Desbacorêjo(Parceria com Luciana Moraes)

Roseiras dando-se as mãos,
sangue em réstias de composições:
o olhar cúmplice Maniqueneia cem pássaros 
às prateleiras do céu_________

vem ordem dos Três cá pra baixo,
esquecer as vírgulas e transformar em AVES
os últimos vagões de bauxita
vestidos com as mesmas roupas de quando
os bandeirantes fundaram brejo da cruz
sobre carcaças e centenas de flechas -
onde não cabe
o espaço de um sol________

continuamos perdendo em comida 
enquanto Crescem eletricidades com pés gigantescos,
cabelão 'sgadanhado, olheiras pêlos
pra Fora:

brotam delas Cagarras a besta de sete chifres 
com três erínias em cima, Nenhum sinal
da volta do filho pródigo.

sexta-feira, 24 de março de 2017

SEM

Noite, quase dez horas.
A padaria que tem gosto de sul assenta
em padre miguel. Estou na mesa dos fundos
assim mei' Bó, 
mei' Sá-Carneiro em 1915.
Não há no ventre das cucas vestígio 
de cerebelo - embora se diga que a farinha de trigo 
é mona da quarta dentição, coisêra
assim calânia e pernaltares
descritos nas visões de Ezequiel________

há mais nas dunas de sal
que as rodas e os seiscentos olhos
dos quatro animais viverentes
e a mór-distância entre o cerrado 
e a ponte rio-niterói - há por exemplo 
serralhas florezenstais
dessa tristeza Disgrâmica servida em postas
na padaria que tem gosto de sul
e que não larga as bráçaras
delas cacundas de Mim.

Quem me convencerá que não sou Mesmo
'ssa anedota careca de gaivotas, esse Ralêjo
onde ponticam notas resiringuentas
de alguém no ventre das cucas embalaradas,
e como elas Sem cerebelo nem festas,
sem tapoãs e tardanças,
sem crédito no florista e mais Pior_______

más sanfonas
atravessando a Novena.

sábado, 11 de março de 2017

Antífona do Arco(Modinhê num cambaiante compasso. Para assovio e ocarina. Para Luciana)
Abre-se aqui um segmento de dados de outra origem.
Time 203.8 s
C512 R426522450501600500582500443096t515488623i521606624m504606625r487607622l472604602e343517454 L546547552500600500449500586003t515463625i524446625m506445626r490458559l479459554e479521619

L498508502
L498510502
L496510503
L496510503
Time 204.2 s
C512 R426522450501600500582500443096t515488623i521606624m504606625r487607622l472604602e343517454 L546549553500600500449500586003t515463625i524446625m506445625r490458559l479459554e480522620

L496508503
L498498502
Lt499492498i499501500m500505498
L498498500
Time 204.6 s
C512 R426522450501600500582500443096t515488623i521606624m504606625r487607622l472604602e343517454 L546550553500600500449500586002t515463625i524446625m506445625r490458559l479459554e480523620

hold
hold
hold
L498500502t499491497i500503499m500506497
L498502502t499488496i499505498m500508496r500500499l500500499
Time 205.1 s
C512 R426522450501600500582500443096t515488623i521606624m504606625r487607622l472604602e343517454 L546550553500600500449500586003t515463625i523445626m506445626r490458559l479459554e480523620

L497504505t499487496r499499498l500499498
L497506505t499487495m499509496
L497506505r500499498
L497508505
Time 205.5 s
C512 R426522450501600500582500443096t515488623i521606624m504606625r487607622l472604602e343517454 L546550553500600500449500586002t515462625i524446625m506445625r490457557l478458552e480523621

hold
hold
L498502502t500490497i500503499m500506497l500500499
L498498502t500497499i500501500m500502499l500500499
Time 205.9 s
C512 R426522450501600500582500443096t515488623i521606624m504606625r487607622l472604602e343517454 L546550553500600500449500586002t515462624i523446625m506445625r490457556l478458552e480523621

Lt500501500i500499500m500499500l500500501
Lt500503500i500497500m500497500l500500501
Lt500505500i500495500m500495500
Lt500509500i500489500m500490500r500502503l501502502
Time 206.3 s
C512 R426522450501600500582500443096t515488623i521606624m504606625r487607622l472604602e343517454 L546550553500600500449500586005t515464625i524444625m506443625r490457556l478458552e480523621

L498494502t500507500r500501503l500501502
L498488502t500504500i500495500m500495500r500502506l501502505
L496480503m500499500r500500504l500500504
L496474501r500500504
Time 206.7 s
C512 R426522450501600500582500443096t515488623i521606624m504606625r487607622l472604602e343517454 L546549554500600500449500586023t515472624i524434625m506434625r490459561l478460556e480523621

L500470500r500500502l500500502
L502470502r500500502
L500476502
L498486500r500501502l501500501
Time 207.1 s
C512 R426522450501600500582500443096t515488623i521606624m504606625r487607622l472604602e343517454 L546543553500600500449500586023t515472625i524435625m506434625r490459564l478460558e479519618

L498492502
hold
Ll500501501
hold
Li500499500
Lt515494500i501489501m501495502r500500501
No Alto que procuro - cocuruto
dela montanha -
o rosto dos Ventos
gênese 
das águas doces e vagas
de oceano-Apronto
achado em nuvens de além-páginas Espessas,
sono também das pedras, corpo
aos jades Infinitos.

Neste Alto da montanha 
mais Instantícies
ver tardes circulárias Ruivas,
cós da púrpura,
mármores de Quirimã
terraformada em têmpera
assinada à Fogo - fogos de árvore 
em mais de mim-Refestério

Cume
que por edifício é fala sânscrita e Silêncio 
todo Horizontes________

nos olhos-Noite
da moça, fada
de eternidades 
onde eu-Trezentos 
achei repouso, post Tenebras
(as mais roncós, Macanudas).

sexta-feira, 10 de março de 2017

Torniquerête(Elégira n.1, para violão e fagote. Para Talita Stutz, e Hugo Stutz)

I)PRELÚDIO
Diagnosísifo: a plória marangarzana
avelustrou trancóses e monstros, móres Sombras
do Avesso imposto ao país
desque foi Golpe em Brasília, e dessa vez
sem newton cruz a cavalo(cagando Roto e redondo). 

II)PONTEIO
As vozes lá do Planalto
são jaburus que o povo engole em grupos 
de oitenta, e cá na areia
Oscar morreu e o predício
é gigantesco saci de sessenta e seis pernas__________
só vai à Merda, e olhe Lá.

III)MACUMBA
No congressório temos bancada da Bíblia,
e lembro(puto): Mãe Menininha sabia Mais
quem Os Três são que esses apóstolos e semideuses
que malafaiam almas e dólares 
nos cus, a sinfonência nos enteronces
dão notas resiringuentas cheirando 
a chifres de Washington - ilhotas de Más-manhattans 
brotando até depois de Nova Iguaçu.

IV)RECESSIONÁRIO
O istrupício desse resumo
são mombaças de cirandas Perdidas, enquanto alembro:
povão bovino corno Distroncho nunca tomou Brasília 
de assalto, e nem se Avoa ou flutua, desnudo
de costurões e Horizontes.


domingo, 5 de fevereiro de 2017

Estudo sobre a Memória Contínua(À memória de Heitor Villa-Lobos. Para a Mindinha Luciana, e para Alessandra Franco. E pro meu irmão de fé Marcelo Reis de Mello)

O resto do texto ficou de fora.